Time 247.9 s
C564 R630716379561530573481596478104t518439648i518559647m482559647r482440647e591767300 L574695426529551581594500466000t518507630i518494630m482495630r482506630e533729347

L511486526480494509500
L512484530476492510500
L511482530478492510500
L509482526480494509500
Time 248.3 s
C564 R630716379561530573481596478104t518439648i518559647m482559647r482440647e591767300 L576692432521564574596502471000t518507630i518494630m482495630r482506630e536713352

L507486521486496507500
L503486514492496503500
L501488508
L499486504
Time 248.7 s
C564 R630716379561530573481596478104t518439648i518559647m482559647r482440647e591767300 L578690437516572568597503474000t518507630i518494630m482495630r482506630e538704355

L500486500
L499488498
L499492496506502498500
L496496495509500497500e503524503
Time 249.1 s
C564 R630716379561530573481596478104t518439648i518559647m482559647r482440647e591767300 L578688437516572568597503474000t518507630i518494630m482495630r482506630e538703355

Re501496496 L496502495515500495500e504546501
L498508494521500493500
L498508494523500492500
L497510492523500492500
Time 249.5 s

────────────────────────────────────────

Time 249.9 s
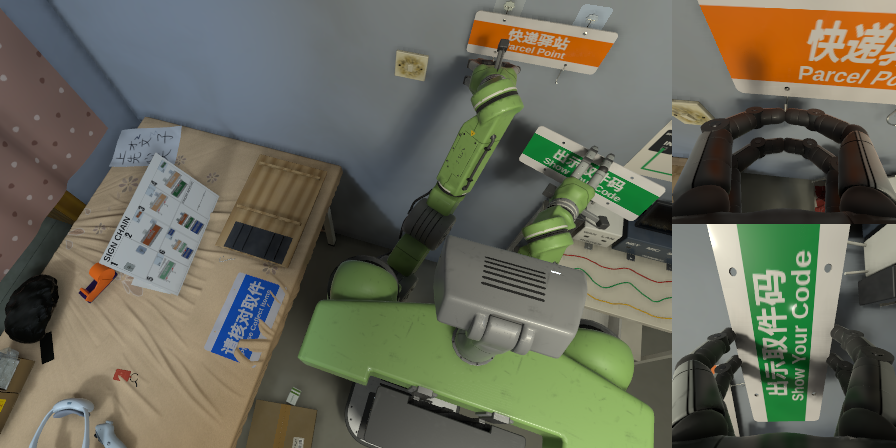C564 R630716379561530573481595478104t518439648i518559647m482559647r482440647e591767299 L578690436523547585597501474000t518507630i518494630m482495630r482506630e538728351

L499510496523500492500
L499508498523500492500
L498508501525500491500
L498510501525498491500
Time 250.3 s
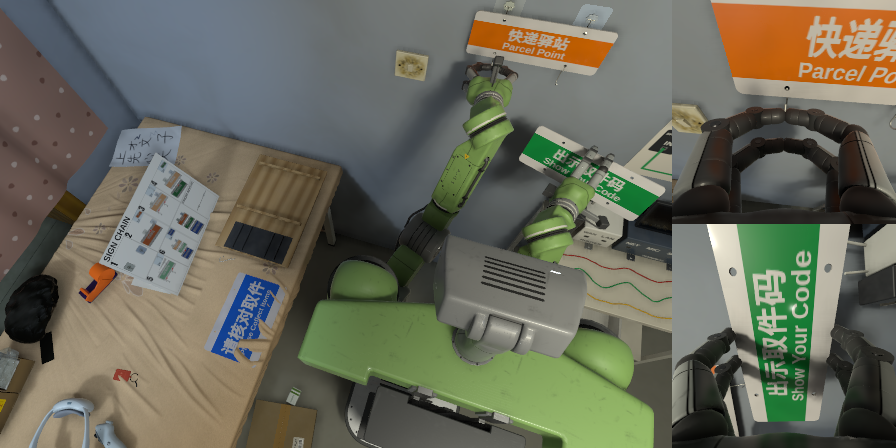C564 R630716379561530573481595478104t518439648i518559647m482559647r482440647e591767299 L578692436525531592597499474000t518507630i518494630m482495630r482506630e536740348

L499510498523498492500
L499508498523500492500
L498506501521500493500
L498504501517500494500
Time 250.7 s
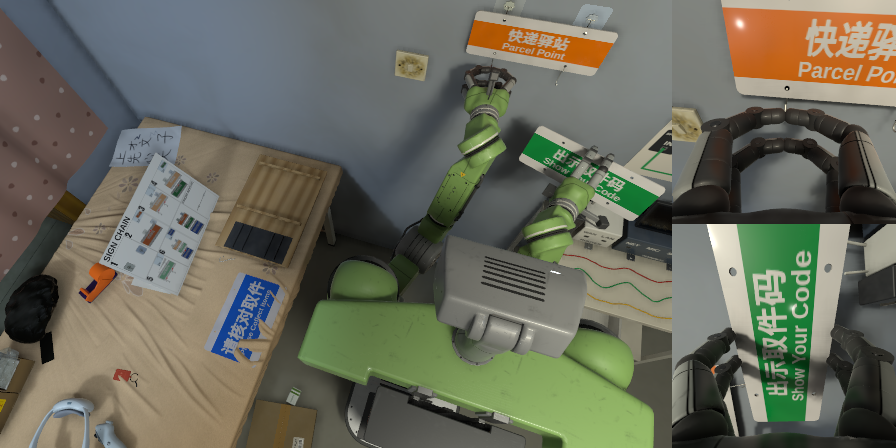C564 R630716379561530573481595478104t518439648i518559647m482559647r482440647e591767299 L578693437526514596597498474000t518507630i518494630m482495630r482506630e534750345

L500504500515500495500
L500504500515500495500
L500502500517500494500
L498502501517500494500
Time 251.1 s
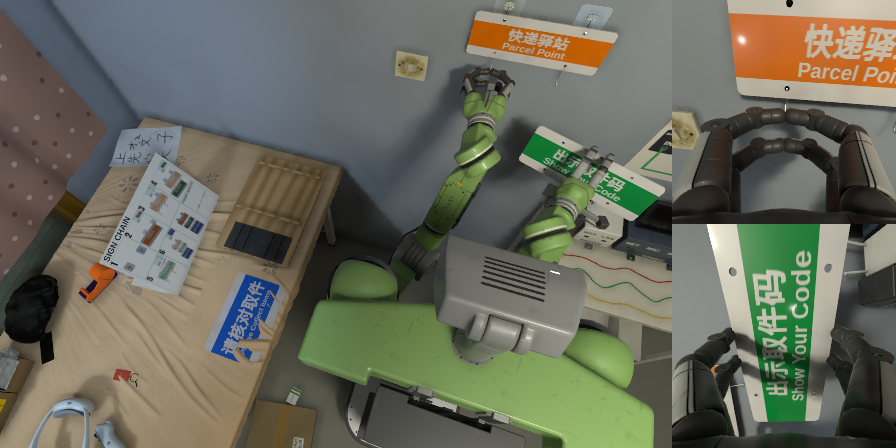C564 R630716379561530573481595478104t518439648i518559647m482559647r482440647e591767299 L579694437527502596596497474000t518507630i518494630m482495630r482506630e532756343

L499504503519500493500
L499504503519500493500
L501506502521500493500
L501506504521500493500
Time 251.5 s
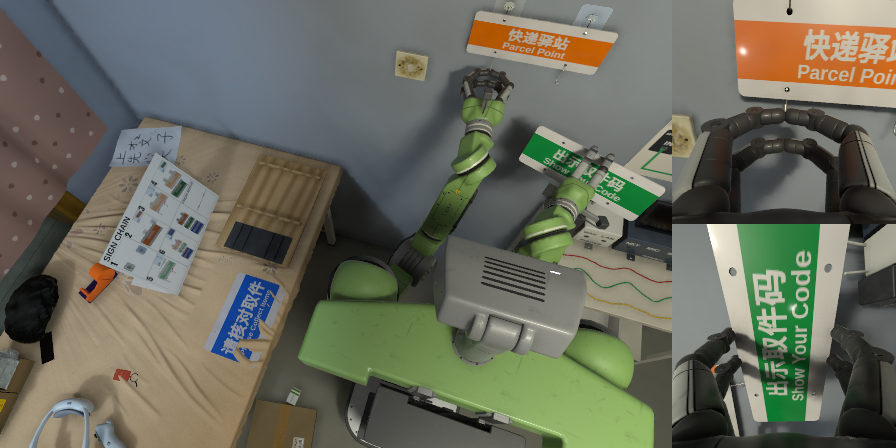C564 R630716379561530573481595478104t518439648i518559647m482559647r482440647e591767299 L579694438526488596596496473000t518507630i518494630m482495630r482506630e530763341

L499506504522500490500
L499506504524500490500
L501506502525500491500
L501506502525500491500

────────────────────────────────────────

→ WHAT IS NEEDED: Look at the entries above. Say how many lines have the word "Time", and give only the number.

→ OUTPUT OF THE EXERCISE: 10